Jonathon Weiner

Jonathon Weiner is also the author of
Planet Earth.

Here are two of the most fundamental processes of life on Earth, and they run in opposite directions. Photosynthesis takes in carbon dioxide and releases oxygen; respiration takes in oxygen and releases carbon dioxide. The Next One Hundred Years, 1990.

The ozone hole and the greenhouse effect are two faces of a single crisis. For chlorofluorocarbons are not only ozone-eaters but greenhouse gasses. Ibid.

By putting more and more carbon monoxide into the air, we are overwhelming the atmosphere's immune system, exhausting the antibodies of the atmosphere. Ibid.

In a few heads, the evidence began to snap together: the rise in temperatures, the rise in more and more greenhouse gasses, the story in the ice cores, the story on Mars and Venus, the confirmations in the computers. Climate experts began to realize that the long-term trend on Planet Earth would almost certainly be upward and unpleasant. Ibid.

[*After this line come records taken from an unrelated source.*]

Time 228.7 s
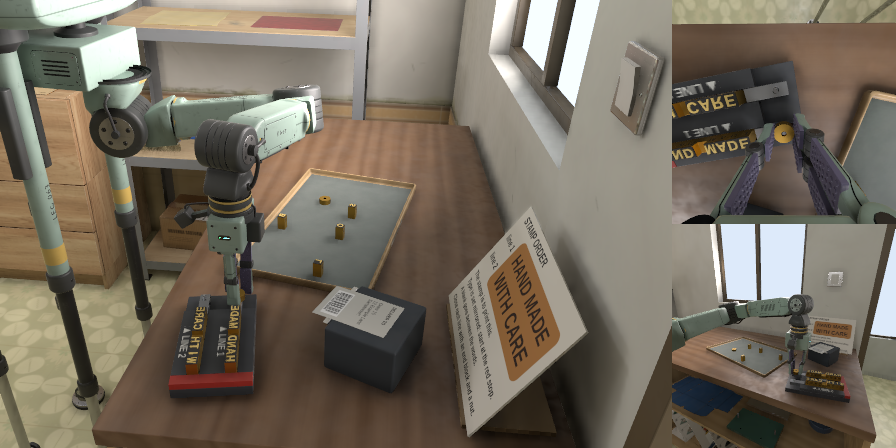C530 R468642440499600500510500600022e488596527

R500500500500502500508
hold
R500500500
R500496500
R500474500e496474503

We don't respond to process. We respond to events. Ibid.

No Earth scientist doubts that the greenhouse effect is real . . . It is not controversial. Ibid.

Today, many Earth scientists feel that the study of the planet is on the verge of a second revolution. The first was characterized by the discovery of turbulence; this revolution is marked by the discovery of connections. Ibid.

. . . our species does not know its own strength. Ibid.

Earth is swinging around the chill of outer space, and the atmosphere is its only clothing. Ibid.

The whole circulation of air currents and sea currents in this hemisphere, the circulation that brings each country in the hemisphere its endless pageants of weather, can be described from the cosmic point of view as a Sisyphean effort to warm the North Pole. Ibid.

A pore in a leaf is a delicate compromise. The leaf must take in carbon dioxide, so it must be open to the air. But the more air that circulates through it, the more water it loses to evaporation. So the cells around each pore open and close in a fascinating optimization of sunlight, humidity, temperature, and carbon dioxide, following strategies that botanists are learning to study as if they were part of sophisticated game theory. Ibid.

. . . new studies suggest that Darwin did not know the strength of his own theory. He vastly underestimated the power of natural selection. Its action is neither rare nor slow. It leads to evolution daily and hourly, all around us, and we can watch. The Beak of the Finch, 1994.

Linné, who wrote under the Latin name Carolus Linnaeus, divided life on earth into kingdoms, kingdoms into classes, classes into orders, orders into genera, and genera into species. It was a system so beautiful and so convenient that all Western naturalists adopted it, although as they discovered more and more species they had to add categories. Ibid.

(Today the major headings are kingdom, phylum, class, order, family, genus, and species.) Ibid.

Linnaeus had brought order to the riotous diversity of the natural world. He had done for life on earth what Newton had done for the stars, planets, moons, and comets in the heavens. Ibid.

Since breeders called the art of choosing "selection," they called any changes in a breed that did not take place because of their conscious efforts - all of the casual, frustrating, and inexplicable changes in their flocks and herds behind their backs - "natural selection." Ibid.